蘇阿維拉鬆了一口氣,接過碗又給他塞了一顆糖,「去床上躺著吧,放個電影,一會兒我們一起看。」
當電影進行到中段的時候,阿福已經在旁邊睡著了,蘇阿維拉看著他的睡顏笑了笑,伸手去探他的額頭。
他的血見效很快,恐怕此時已經退燒了。
然而當手掌放上去的那一刻,蘇阿維拉眼裡的光瞬間消散。
掌下的溫度,滾燙無比。
「叮。
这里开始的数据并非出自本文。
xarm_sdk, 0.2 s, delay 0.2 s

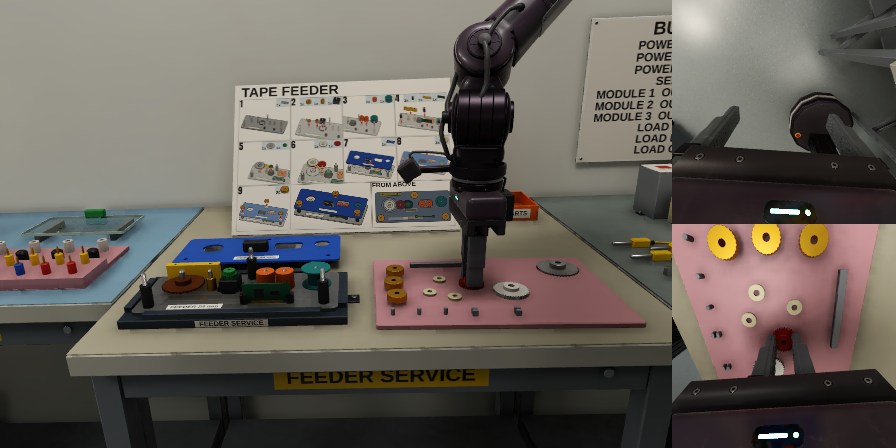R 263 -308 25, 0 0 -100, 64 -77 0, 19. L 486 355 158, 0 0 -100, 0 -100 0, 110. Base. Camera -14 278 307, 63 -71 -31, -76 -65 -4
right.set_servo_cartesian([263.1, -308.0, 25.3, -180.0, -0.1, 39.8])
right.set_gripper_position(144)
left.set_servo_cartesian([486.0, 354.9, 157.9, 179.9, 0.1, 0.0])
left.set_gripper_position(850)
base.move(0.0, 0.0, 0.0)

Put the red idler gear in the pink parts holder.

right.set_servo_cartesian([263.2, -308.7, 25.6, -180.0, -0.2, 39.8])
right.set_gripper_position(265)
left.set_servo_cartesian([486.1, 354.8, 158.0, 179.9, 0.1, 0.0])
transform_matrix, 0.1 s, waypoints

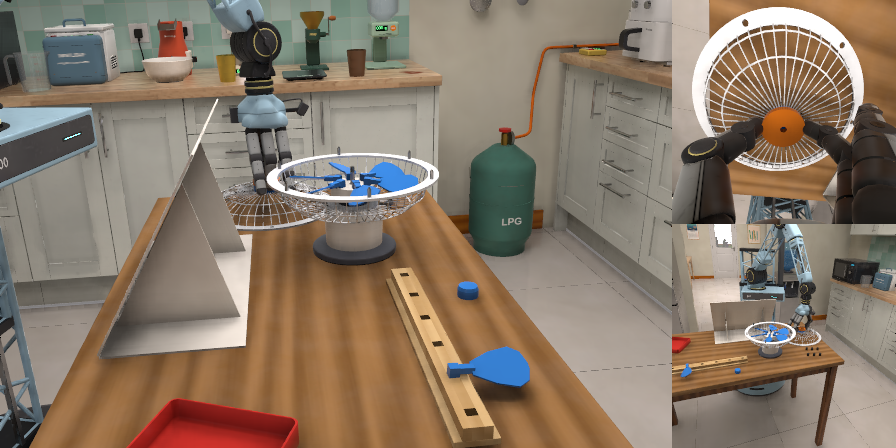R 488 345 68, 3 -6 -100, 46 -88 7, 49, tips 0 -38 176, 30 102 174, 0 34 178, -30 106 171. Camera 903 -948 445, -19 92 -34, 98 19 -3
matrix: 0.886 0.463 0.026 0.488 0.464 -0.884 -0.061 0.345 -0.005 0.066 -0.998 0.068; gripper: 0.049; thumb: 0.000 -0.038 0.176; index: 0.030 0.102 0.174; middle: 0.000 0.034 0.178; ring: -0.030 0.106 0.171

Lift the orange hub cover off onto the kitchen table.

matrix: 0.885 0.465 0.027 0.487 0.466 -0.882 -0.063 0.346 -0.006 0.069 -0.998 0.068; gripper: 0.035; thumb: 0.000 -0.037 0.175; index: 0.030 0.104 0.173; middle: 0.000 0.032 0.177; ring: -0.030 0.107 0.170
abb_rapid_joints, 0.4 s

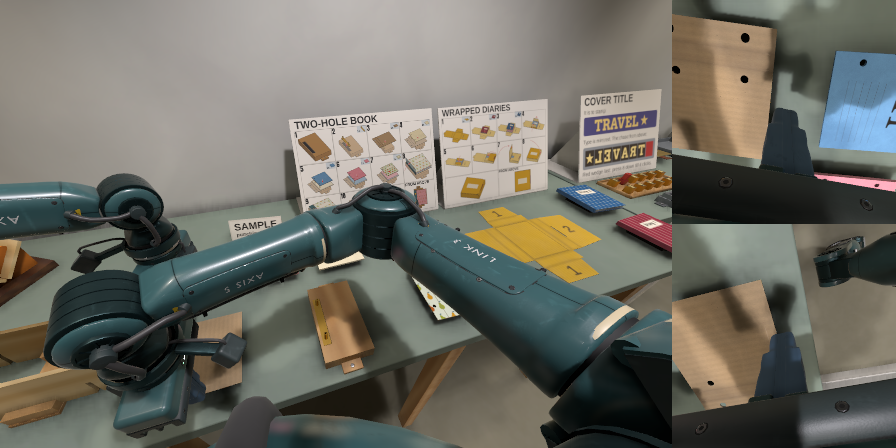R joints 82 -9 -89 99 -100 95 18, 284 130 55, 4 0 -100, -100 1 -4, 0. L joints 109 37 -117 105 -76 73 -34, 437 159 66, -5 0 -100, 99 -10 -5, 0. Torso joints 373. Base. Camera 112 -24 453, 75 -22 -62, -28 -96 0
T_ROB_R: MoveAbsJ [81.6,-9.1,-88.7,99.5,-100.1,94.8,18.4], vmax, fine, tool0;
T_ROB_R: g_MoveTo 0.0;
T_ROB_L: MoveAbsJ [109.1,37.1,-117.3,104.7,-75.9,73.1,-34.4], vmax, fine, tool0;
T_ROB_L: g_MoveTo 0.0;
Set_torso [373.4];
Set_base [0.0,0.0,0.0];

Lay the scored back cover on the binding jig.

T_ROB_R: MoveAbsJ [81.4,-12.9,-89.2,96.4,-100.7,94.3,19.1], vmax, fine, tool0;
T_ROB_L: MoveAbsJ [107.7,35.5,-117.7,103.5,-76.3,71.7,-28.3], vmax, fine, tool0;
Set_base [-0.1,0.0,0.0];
」
手環上光幕顯示,消息來自塞爾德。
蘇阿維拉心中有一種不好的預感,點開一看。
——陽陽死了。
金色瞳孔中一片晦暗。
賽爾德的電話彈了過來,他的聲音里有遮掩不了的悲傷,「恐怕,這就是冷凍倉里這一批人類的宿命,維拉你……」
蘇阿維拉擦拭著小乖潮紅臉上的汗珠,聲音平淡卻篤定,「他不會,我不會讓他有這樣的宿命。」
「那你還能有什麼辦法,基因編輯技術早就被隕石一塊帶走了,除非……我靠!蘇阿維拉你不會要用那個辦法吧!為了一個寵物?」
蘇阿維拉皺了皺眉,那個陽陽死得這麼快,說明塞爾德沒有給他「藥」。
沒錯,為一個有基因缺陷註定活不了的寵物放血延緩疾病爆發,確實聽上去很荒謬。
但是,陽陽對塞爾德來說是寵物,小乖之於自己卻不是。
看著那張一點點為自己養出肉的臉,腦海里閃現的小乖在這個房子裡走來走去的身影。
——他是我唯一在乎的人。
作為一個長生種,他非常合情合理地很難對周邊的事物產生什麼興趣,直到遇到小乖。
透過他的身影,感受著生活中點點滴滴的樂趣。
所以……
他不能失去他,無論付出什麼代價。
*
阿福做夢了。
夢到了一隻超級大的圓布丁,嫩黃的,彈彈的,看上去可口又可愛。
自己站在房子門口,看著那個布丁像踩小草一樣壓倒一片森林,往他這邊挪了過來。
阿福呆呆地看著布丁最頂上兩個洞,像手電筒一樣射出金光。
金光將自己籠罩了,布丁開口說話了,「到我肚子裡來。」
這!這不是蘇阿維拉的聲音嗎?
阿福悚然一驚,猛地睜開眼睛。
身體先打了個哆嗦,滾燙的他,正被一種涼涼的肉質包裹著。
就像爆炸的那天一樣。
阿福動了動就感覺到了肉質的收緊,更嚴密地包裹著他的每一寸皮膚。
試探地出聲,「蘇阿維拉?」
「小乖,你現在在我身體裡,基因缺陷治不好,陽陽已經死了。」
阿福心頭一沉。
「但是我不會讓你死,我會用我們種族的方式,將我的基因給你。」
「怎麼給?」
「簡單來說就是,我的血流光,你的血流光,我們化作一個繭,當繭破開我們兩個沒死的話,你就會得到一個健康的身體和無限的生命。」
阿福沉默良久,「你不用……」
「如果你說什麼不值得的話,我會生氣。」
「但是……」
肉質如同橡皮泥一般拉出細長一條,撫去他臉上的淚珠。